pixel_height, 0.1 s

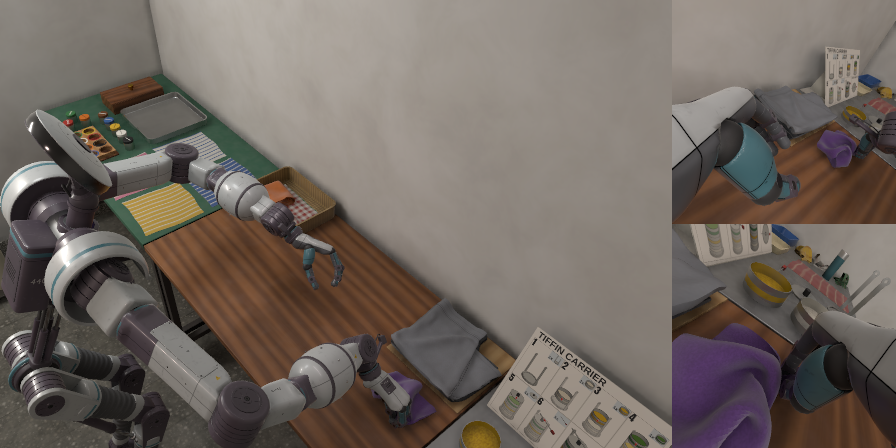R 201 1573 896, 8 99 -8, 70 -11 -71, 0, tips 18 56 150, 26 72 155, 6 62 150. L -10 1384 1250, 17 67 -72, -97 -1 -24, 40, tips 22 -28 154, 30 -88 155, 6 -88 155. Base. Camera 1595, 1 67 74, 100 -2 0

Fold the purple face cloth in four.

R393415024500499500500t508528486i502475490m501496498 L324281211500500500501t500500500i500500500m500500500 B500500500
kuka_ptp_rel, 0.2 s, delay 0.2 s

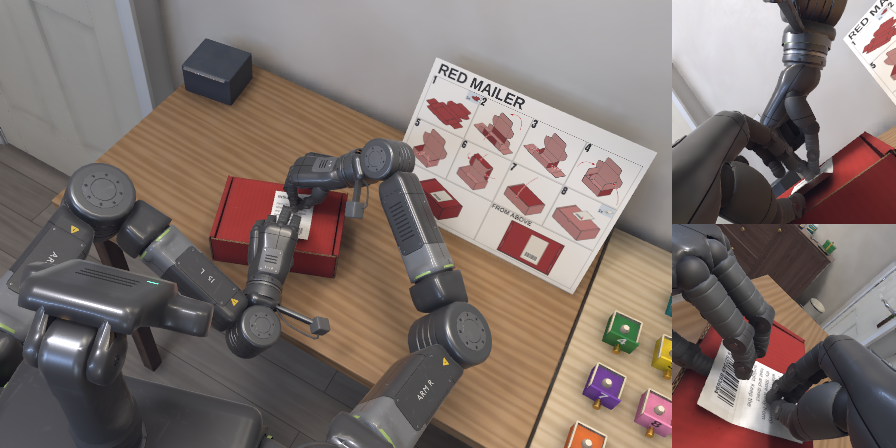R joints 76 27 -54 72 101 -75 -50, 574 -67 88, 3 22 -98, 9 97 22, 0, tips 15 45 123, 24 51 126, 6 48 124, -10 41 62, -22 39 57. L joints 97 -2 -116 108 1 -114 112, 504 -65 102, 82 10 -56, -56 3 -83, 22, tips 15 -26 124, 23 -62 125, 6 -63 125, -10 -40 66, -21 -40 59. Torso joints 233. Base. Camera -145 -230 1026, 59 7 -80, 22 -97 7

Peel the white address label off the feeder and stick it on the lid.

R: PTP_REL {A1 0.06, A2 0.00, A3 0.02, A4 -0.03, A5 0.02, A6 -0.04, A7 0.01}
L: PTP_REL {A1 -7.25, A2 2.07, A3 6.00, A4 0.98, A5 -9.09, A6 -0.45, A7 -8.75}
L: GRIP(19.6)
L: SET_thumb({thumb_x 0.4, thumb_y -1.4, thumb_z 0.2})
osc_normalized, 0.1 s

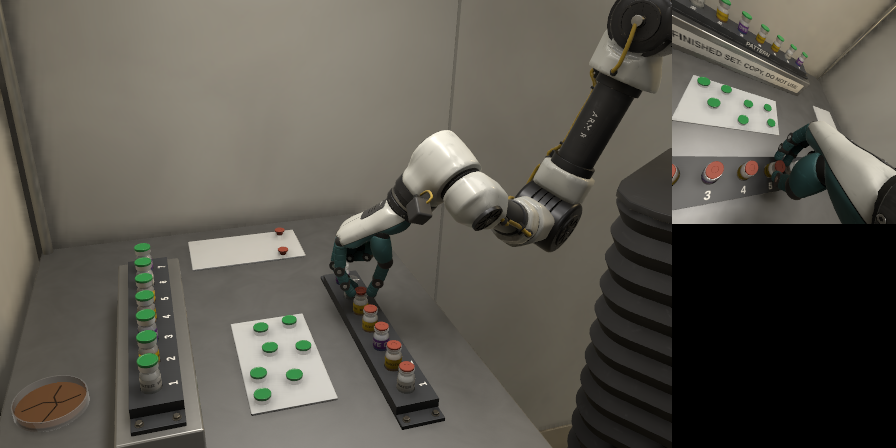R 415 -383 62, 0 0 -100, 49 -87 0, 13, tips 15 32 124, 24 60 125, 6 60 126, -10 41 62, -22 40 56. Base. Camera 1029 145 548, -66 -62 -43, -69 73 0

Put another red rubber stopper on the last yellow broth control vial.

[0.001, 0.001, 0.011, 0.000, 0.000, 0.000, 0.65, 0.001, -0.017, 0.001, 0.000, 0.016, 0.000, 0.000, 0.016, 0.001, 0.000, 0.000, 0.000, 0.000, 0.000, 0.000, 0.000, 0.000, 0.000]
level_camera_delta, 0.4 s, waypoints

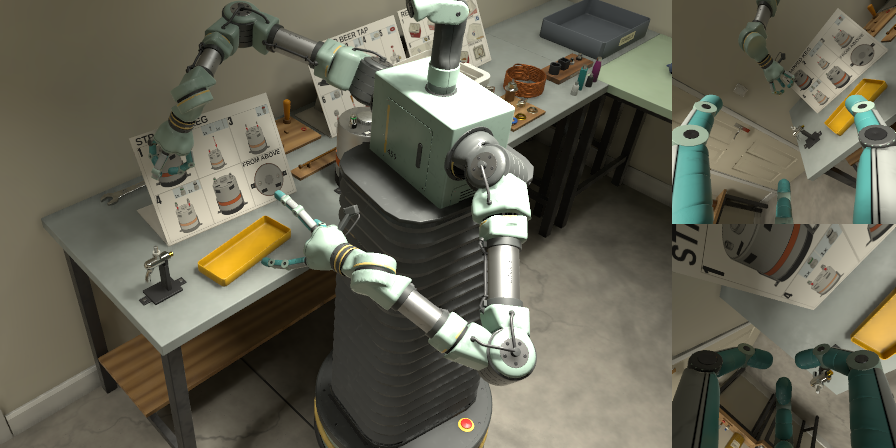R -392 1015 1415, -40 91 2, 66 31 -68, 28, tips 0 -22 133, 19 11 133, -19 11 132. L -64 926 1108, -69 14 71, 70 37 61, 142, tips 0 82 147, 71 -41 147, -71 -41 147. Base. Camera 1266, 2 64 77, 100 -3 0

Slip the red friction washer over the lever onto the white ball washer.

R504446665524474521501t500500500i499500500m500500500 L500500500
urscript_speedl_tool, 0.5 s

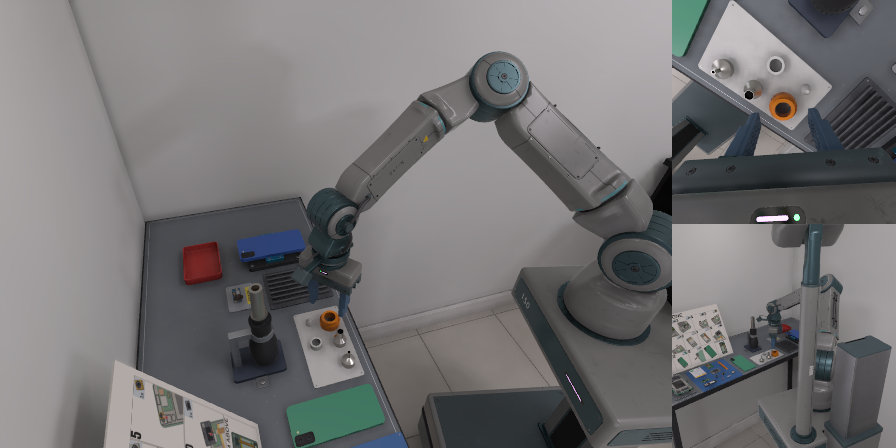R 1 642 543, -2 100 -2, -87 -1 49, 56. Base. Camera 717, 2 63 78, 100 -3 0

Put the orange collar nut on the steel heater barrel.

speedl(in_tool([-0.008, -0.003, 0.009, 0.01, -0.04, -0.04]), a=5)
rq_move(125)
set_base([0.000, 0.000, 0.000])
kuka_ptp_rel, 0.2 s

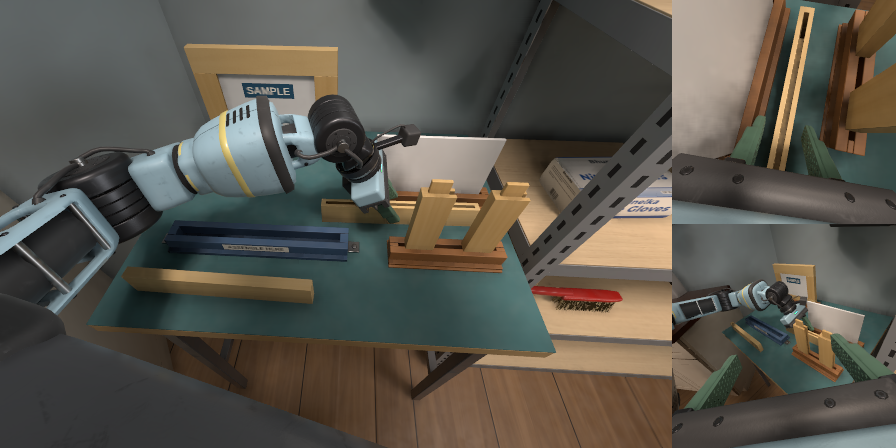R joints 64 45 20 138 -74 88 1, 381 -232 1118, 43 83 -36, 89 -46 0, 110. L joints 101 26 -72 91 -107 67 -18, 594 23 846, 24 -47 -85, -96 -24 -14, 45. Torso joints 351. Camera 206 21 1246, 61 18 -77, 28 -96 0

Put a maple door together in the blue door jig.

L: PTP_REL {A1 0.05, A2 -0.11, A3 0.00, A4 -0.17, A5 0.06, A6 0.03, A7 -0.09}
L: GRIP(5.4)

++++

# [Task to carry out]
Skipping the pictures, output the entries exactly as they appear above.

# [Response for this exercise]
pixel_height, 0.1 s

R 201 1573 896, 8 99 -8, 70 -11 -71, 0, tips 18 56 150, 26 72 155, 6 62 150. L -10 1384 1250, 17 67 -72, -97 -1 -24, 40, tips 22 -28 154, 30 -88 155, 6 -88 155. Base. Camera 1595, 1 67 74, 100 -2 0

Fold the purple face cloth in four.

R393415024500499500500t508528486i502475490m501496498 L324281211500500500501t500500500i500500500m500500500 B500500500
kuka_ptp_rel, 0.2 s, delay 0.2 s

R joints 76 27 -54 72 101 -75 -50, 574 -67 88, 3 22 -98, 9 97 22, 0, tips 15 45 123, 24 51 126, 6 48 124, -10 41 62, -22 39 57. L joints 97 -2 -116 108 1 -114 112, 504 -65 102, 82 10 -56, -56 3 -83, 22, tips 15 -26 124, 23 -62 125, 6 -63 125, -10 -40 66, -21 -40 59. Torso joints 233. Base. Camera -145 -230 1026, 59 7 -80, 22 -97 7

Peel the white address label off the feeder and stick it on the lid.

R: PTP_REL {A1 0.06, A2 0.00, A3 0.02, A4 -0.03, A5 0.02, A6 -0.04, A7 0.01}
L: PTP_REL {A1 -7.25, A2 2.07, A3 6.00, A4 0.98, A5 -9.09, A6 -0.45, A7 -8.75}
L: GRIP(19.6)
L: SET_thumb({thumb_x 0.4, thumb_y -1.4, thumb_z 0.2})
osc_normalized, 0.1 s

R 415 -383 62, 0 0 -100, 49 -87 0, 13, tips 15 32 124, 24 60 125, 6 60 126, -10 41 62, -22 40 56. Base. Camera 1029 145 548, -66 -62 -43, -69 73 0

Put another red rubber stopper on the last yellow broth control vial.

[0.001, 0.001, 0.011, 0.000, 0.000, 0.000, 0.65, 0.001, -0.017, 0.001, 0.000, 0.016, 0.000, 0.000, 0.016, 0.001, 0.000, 0.000, 0.000, 0.000, 0.000, 0.000, 0.000, 0.000, 0.000]
level_camera_delta, 0.4 s, waypoints

R -392 1015 1415, -40 91 2, 66 31 -68, 28, tips 0 -22 133, 19 11 133, -19 11 132. L -64 926 1108, -69 14 71, 70 37 61, 142, tips 0 82 147, 71 -41 147, -71 -41 147. Base. Camera 1266, 2 64 77, 100 -3 0

Slip the red friction washer over the lever onto the white ball washer.

R504446665524474521501t500500500i499500500m500500500 L500500500
urscript_speedl_tool, 0.5 s

R 1 642 543, -2 100 -2, -87 -1 49, 56. Base. Camera 717, 2 63 78, 100 -3 0

Put the orange collar nut on the steel heater barrel.

speedl(in_tool([-0.008, -0.003, 0.009, 0.01, -0.04, -0.04]), a=5)
rq_move(125)
set_base([0.000, 0.000, 0.000])
kuka_ptp_rel, 0.2 s

R joints 64 45 20 138 -74 88 1, 381 -232 1118, 43 83 -36, 89 -46 0, 110. L joints 101 26 -72 91 -107 67 -18, 594 23 846, 24 -47 -85, -96 -24 -14, 45. Torso joints 351. Camera 206 21 1246, 61 18 -77, 28 -96 0

Put a maple door together in the blue door jig.

L: PTP_REL {A1 0.05, A2 -0.11, A3 0.00, A4 -0.17, A5 0.06, A6 0.03, A7 -0.09}
L: GRIP(5.4)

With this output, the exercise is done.